The eval log reports mean, stderr, and pass_rate for the word_overlap scorer. Because pass_rate is attached to the scorer via @scorer(metrics=...), it is applied automatically; you can also override a scorer’s metrics per-task as shown in the Overview.

Reducing Epochs

If a task is run over more than one epoch, multiple scores will be generated for each sample. Metrics normally operate on a reduced score view, where epoch scores for each sample are combined into a single score.
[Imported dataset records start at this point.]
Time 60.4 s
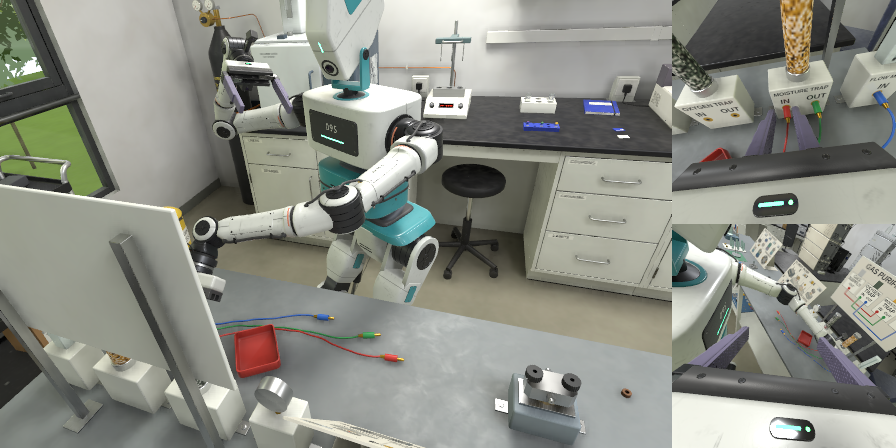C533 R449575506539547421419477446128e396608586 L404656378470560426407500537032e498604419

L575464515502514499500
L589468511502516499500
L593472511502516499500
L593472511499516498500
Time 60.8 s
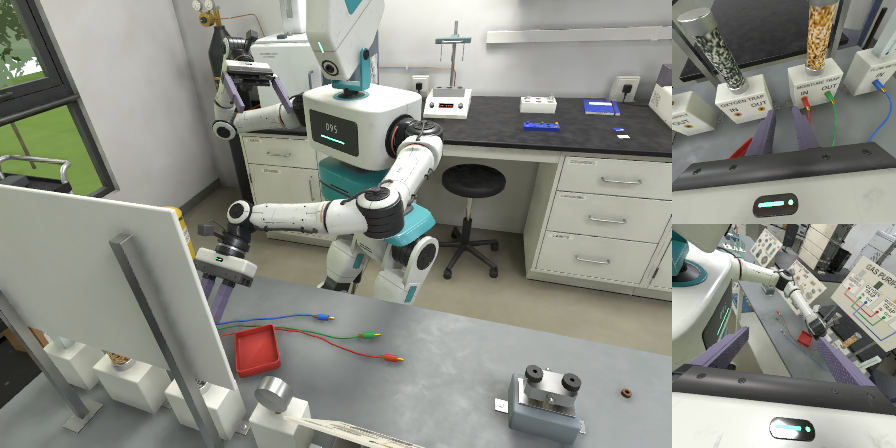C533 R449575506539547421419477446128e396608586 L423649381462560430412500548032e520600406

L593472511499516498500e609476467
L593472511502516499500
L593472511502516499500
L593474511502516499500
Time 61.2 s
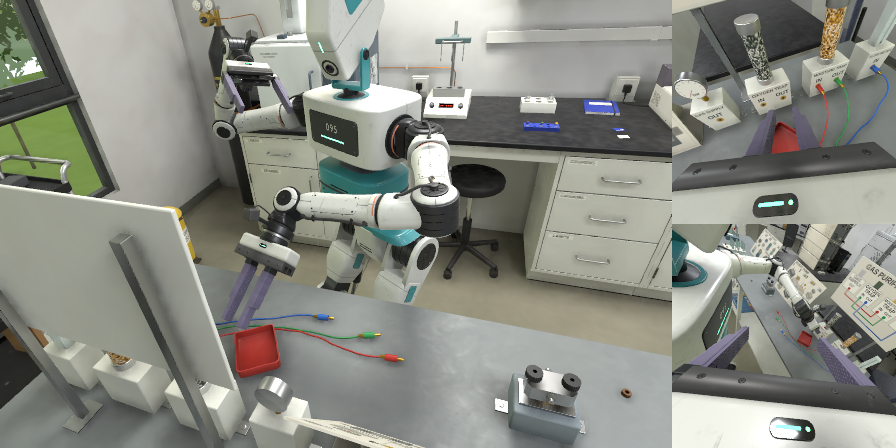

By default, the reduced view is built with mean. You may specify other strategies by passing an Epochs, which includes both a count and one or more reducers to combine sample scores with. For example:

@task
def gpqa():
    return Task(
        dataset=read_gpqa_dataset("gpqa_main.csv"),
        solver=[
            system_message(SYSTEM_MESSAGE),
            multiple_choice(),
        ],
        scorer=choice(),
        epochs=Epochs(5, "mode"),
    )

You may also specify more than one reducer which will compute metrics using each of the reducers. For example:

@task
def gpqa():
    return Task(
        ...
        epochs=Epochs(5, ["at_least_2", "at_least_5"]),
    )

Some metrics require unreduced epoch scores. These metrics run once over the raw sample-epoch scores, even when an explicit reducer is configured:

@scorer(metrics=[accuracy(), frequency()])
def my_scorer() -> Scorer:
    ...

With epochs=Epochs(5, "mode"), accuracy() receives one mode-reduced score per sample, while frequency() receives all scored sample-epoch values. With multiple reducers, reduced metrics run once for each reducer and unreduced metrics run once.

If you disable reducers with Epochs(n, []) or --no-epochs-reducer, legacy scores="auto" metrics receive unreduced sample-epoch scores, preserving existing behavior. Metrics that explicitly declare scores="reduced" require a reducer when multiple epochs are present.

Built-in Reducers

Inspect includes several built in reducers which are summarised below.

Reducer	Description
mean	Reduce to the average of all scores.
median	Reduce to the median of all scores
mode	Reduce to the most common score.
max	Reduce to the maximum of all scores.
pass_at_{k}	Probability of at least 1 correct sample given `k` epochs (https://arxiv.org/pdf/2107.03374)
pass_k_{k}	Probability that all `k` epoch attempts succeed (https://arxiv.org/pdf/2406.12045)
at_least_{k}	`1` if at least `k` samples are correct, else `0`.

Note

The built in reducers will compute a reduced value for the score and populate the fields answer and explanation only if their value is equal across all epochs. The metadata field will always be reduced to the value of metadata in the first epoch. If your custom metrics function needs differing behavior for reducing fields, you should also implement your own custom reducer and merge or preserve fields in some way.

Custom Reducers

You can also add your own reducer with @score_reducer decorated functions. Here’s a somewhat simplified version of the code for the mean reducer:

import statistics

from inspect_ai.scorer import (
    Score, ScoreReducer, score_reducer, value_to_float
)

@score_reducer(name="mean")
def mean_score() -> ScoreReducer:
    to_float = value_to_float()

    def reduce(scores: list[Score]) -> Score:
        """Compute a mean value of all scores."""
        values = [to_float(score.value) for score in scores]
        mean_value = statistics.mean(values)

        return Score(value=mean_value)

    return reduce

Metrics and Reducers

Metrics can declare that they need unreduced scores in order to properly compute their value using scores. For example:

@metric(scores="unreduced")
def frequency_by_label() -> Metric:
    ...

By default scores="auto" so metrics receive reduced scores unless epoch reducers are explicitly disabled. Use scores="reduced" for metrics that require one score per sample, and scores="unreduced" for metrics that require one score per sample epoch.

Metric score view	Input when epochs are used
`scores="auto"`	Reduced scores, unless epoch reducers are explicitly disabled.
`scores="reduced"`	Reduced scores; requires an epoch reducer when multiple epoch scores are present.
`scores="unreduced"`	Raw sample-epoch scores, one observation for each scored epoch.

For example, frequency() declares scores="unreduced" because it reports the distribution of categorical outcomes across all scored observations.